もっとも俺の資金貢献したのはPHHだ。もともとPHをするのはよっぽどの自信家か、アガルタ管理局。通称人狩りぐらいだ。人狩りもそれなりの高レベルプレイヤーだ。
そいつらには絶対的に負けない自信とかなりのレアアイテムやレア装備がある。だからそいつらを狩ればかなりのアイテムと装備。そしてきっと誰かを狩って手に入れたであろう多額の金がある。無駄なアイテムは売りさばけばいい。PHHだけで3ケタ近いPHを殺している。

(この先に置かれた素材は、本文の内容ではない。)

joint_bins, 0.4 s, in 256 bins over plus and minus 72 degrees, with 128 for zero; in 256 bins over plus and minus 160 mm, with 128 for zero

それだけ殺せばこれだけたまるだろう。
「・・・・こ、これが限界で・・・」
「ならお話はこれで終わりだ。では、これで。次に会う時が敵ではないということを祈りますよ」
「待っ・・・・・」
イリヤは言葉が続かなかった。
どうしてだろう。あの人が一緒にいてくれるとすごく落ち着いた。すごく安心した。あの人がいればこの国はもっと繁栄できる。あの人はこの国に必要な人材。

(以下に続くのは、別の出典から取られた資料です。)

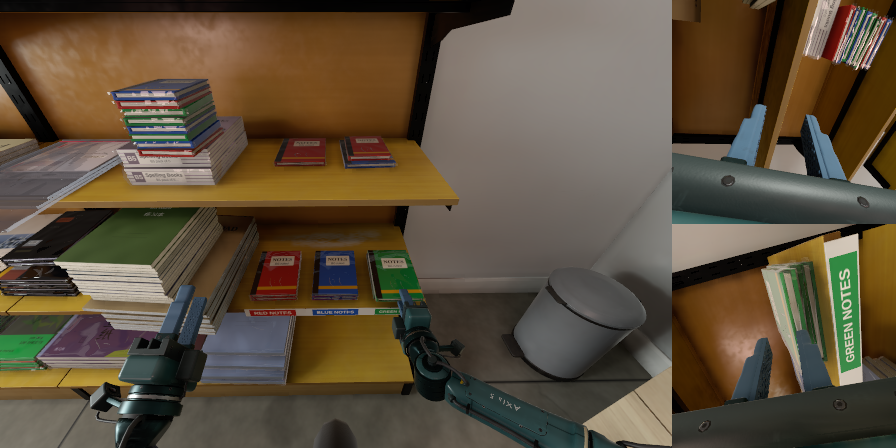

わかっていても待ってくださいと声をかけることすらできなかった。
「お、お帰りですか?」
「ああ。また新しく俺は旅に出るよ。ここで、世話になった礼だ。あんたにこの装備をくれてやるよ」
俺がこの国に来てからの案内人をずっとしてくれたユーマとか呼ばれる兵士に装備一式をくれてやった。どうせ余り物だ。

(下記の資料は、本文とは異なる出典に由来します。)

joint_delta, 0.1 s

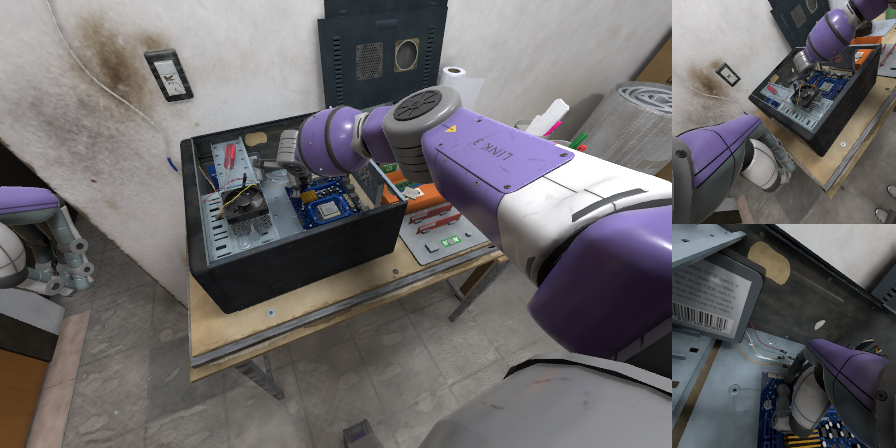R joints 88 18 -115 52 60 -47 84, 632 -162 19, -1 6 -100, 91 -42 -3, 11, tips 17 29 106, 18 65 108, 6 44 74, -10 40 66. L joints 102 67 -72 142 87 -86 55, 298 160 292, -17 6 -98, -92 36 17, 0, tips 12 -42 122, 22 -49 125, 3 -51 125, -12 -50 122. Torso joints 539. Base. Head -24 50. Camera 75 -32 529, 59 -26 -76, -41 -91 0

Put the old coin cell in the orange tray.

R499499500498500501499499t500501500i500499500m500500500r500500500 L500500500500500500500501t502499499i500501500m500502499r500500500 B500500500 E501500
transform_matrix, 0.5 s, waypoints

「こ、こんなレア装備を!!ほ、本当にいいんですか?」
「ああ。俺にとってはそんなもの必要ない。せいぜい、この国を守るための精進してくれ」
「が、がんばります」
「じゃあな。次会うときは敵ではない事を祈るぜ」
先程イリヤにも言った事をまんま言う。
「・・・こちらアガルタ管理局偽アガルタ監視部隊です。イリヤと呼ばれる皇女が帰国した模様。護衛として使われていたロングコートの格闘家はいないようです」
MET送還機・・・ジャンバラ中を覆うMETを使った通信機である。親機と子機の間でしか使えないが、斥候にとっては欠かせないものである。
その送還機を使いある男は通信をしている。
「成程。それならば今アガルタ共和国は無防備と言ってもいいのだな?」
「はい。そうです」
「ならアーフカリア大陸西部に設立させた基地から全軍を出せ。5千の軍勢だ。1日あればつぶれるだろう。いまだに城を守る城壁すらできていないのだ。すぐに出兵せよ」
「了解です」
それと同時にアーフカリア大陸西部に設立されたアガルタ軍5千の兵が動きだす。
設立された場所は誰にも見つからないとまで断言できる海と山、森林に囲まれた土地。